With a bit of fiddling one can see that $$ f\circ f = \sum_{i,j>0}a_{ij}\left(x+y+\sum_{l,k>o}a_{lk}x^ly^k\right)^iz^j-\sum_{i,j>0}a_{ij}x^i\left(y+z+\sum_{l,k>o}a_{lk}y^lz^k\right)^j,$$ and also that all of the monomials of less than 3 variables cancel out.

Now, if one attempts to work this out degree by degree, one quickly sees that the number of coefficients gets enormous quite quickly. As far as I can tell, this is because they are controlled by certain kinds of partitions of integers. Let me make a definition:

Suppose we have a collection of $n$ indistinguishable red stones and $m$ indistinguishable blue stones. Then I'm interested in partitions of this collection which have a certain form. Specifically, the only monochrome blocks have precisely one stone, e.g. $r\vert r\vert b$ and $r\vert rb$ are valid partitions of $\{r,r,b\}$ but $rr\vert b$ is not. I'll call these "restricted two-colored partitions" for the purposes of this answer. I think there are things called colored partitions in combinatorics, and I don't know if they're connected to such ideas. It should be clear that a partition is unchanged by switching two stones of identical color, but changed into a new partition by switching two stones of different color. Let the set of all restricted partitions of of $n$ red stones and $m$ blue stones be denoted by $Q(n,m)$ (since $P(n,m)$ means something else!).

Now, in the above expression for $f\circ f$, let's attempt to determine the coefficient of a given monomial $x^\alpha y^\beta z^\gamma$. On the left hand side of the expression, we can fix $j=\gamma$ and on the right hand side we can fix $i=\alpha$. Let's start with $j=\gamma$. So we're interested in determining all the ways we can get $x^\alpha y^\beta$ out of the product $\left(x+y+\sum_{l,k>o}a_{lk}x^ly^k\right)^i$, and what the associated coefficients will be. I claim that these are determined by the set $Q(\alpha,\beta)$. That is, given a partition $P\in Q(\alpha,\beta)$, there is a map which takes a spot in the partition say, $\vert r^pb^q\vert$ to the monomial $a_{pq}x^py^q$, and multiplies all such spots together, then multiplies that entire monomial by the coefficient $a_{b_P,\gamma}$, where $b_P$ is the number of spots in the partition $P$. In other words, we've defined a map (which I claim is a bijection) $\phi:Q(\alpha,\beta)\to\{\mathrm{monomials~in~}x,y\mathrm{~of~degree~(\alpha,\beta)}\},$ where perhaps the target should be better explained, but I think it's clear. Thus if we sum all the coefficients that exist in the image of $\phi$, we'll get the total coefficient of $x^\alpha y^\beta z^\gamma$ coming from fixing the power of $z$, which I'll denote $A^{\alpha,\beta}_\gamma$. We must do an analogous process with fixed power of $x$, and get another coefficient $A^{\beta,\gamma}_{\alpha}$. So the coefficient of $x^\alpha y^\beta z^\gamma$ is $A^{\alpha,\beta}_\gamma-A^{\beta,\gamma}_{\alpha}$, where I've packed quite a bit of meaning into those little symbols.

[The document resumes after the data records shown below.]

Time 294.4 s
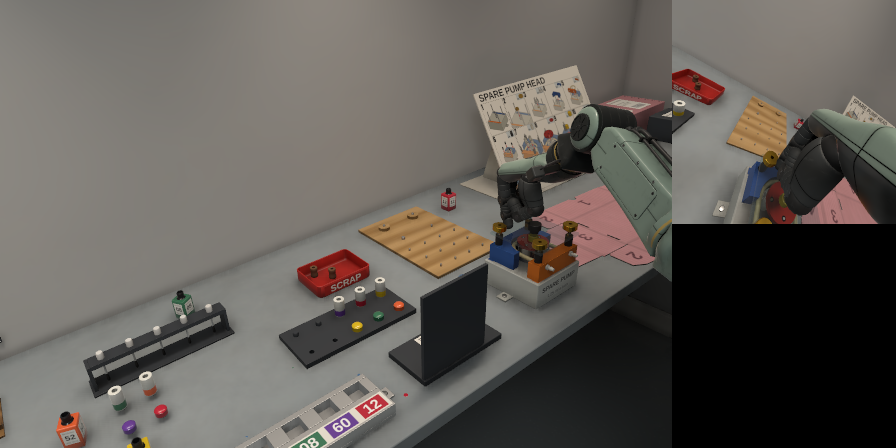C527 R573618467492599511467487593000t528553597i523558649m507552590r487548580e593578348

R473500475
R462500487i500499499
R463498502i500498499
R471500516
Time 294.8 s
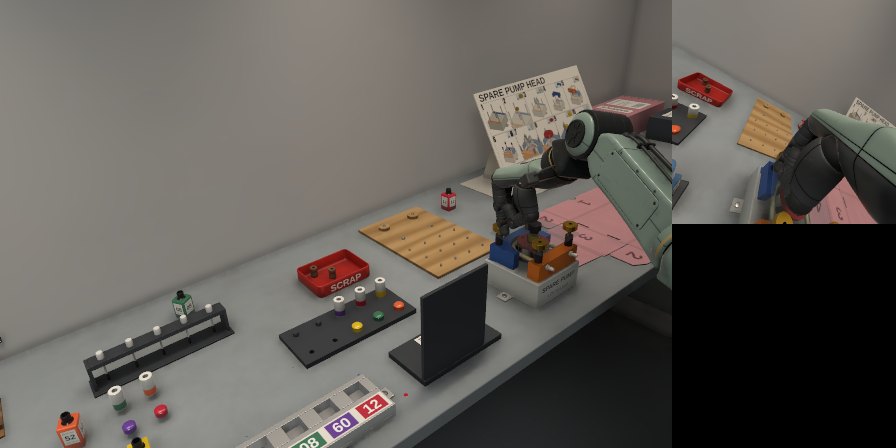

Anyway, the reason we're having to use so-called "restricted colored partitions" is because our polynomials are restricted, in the sense that there are no monomials of the form $a_{n0}x^n$ in them, except when $n=1$. However, I suspect that this is really unnecessary, and that if we ignored this restriction, we could actually just get everything in terms of all possible colored partitions of $n$ blue stones and $m$ red stones, or whatever. The cool thing about that is that if you set all your coefficients to be $1$, I suspect you get a sort of generating function for these types of partitions, which happen to subsume non-colored partitions. So I imagine this sort of power series actually has some kind of combinatorial meaning, and I'd be surprised if it wasn't described somewhere in that discipline's literature, which I know nothing about.

Anyway, I'll leave this answer up, though it's pretty unsatisfying. Basically what it tells me is that this power series is really hard to deal with. I tried computing all the coefficients of the monomial $x^3y^3$ and it gets really big really fast. Luckily a huge amount of stuff cancels out, so when you just have a computer calculate these terms, they get (relatively...) simpler.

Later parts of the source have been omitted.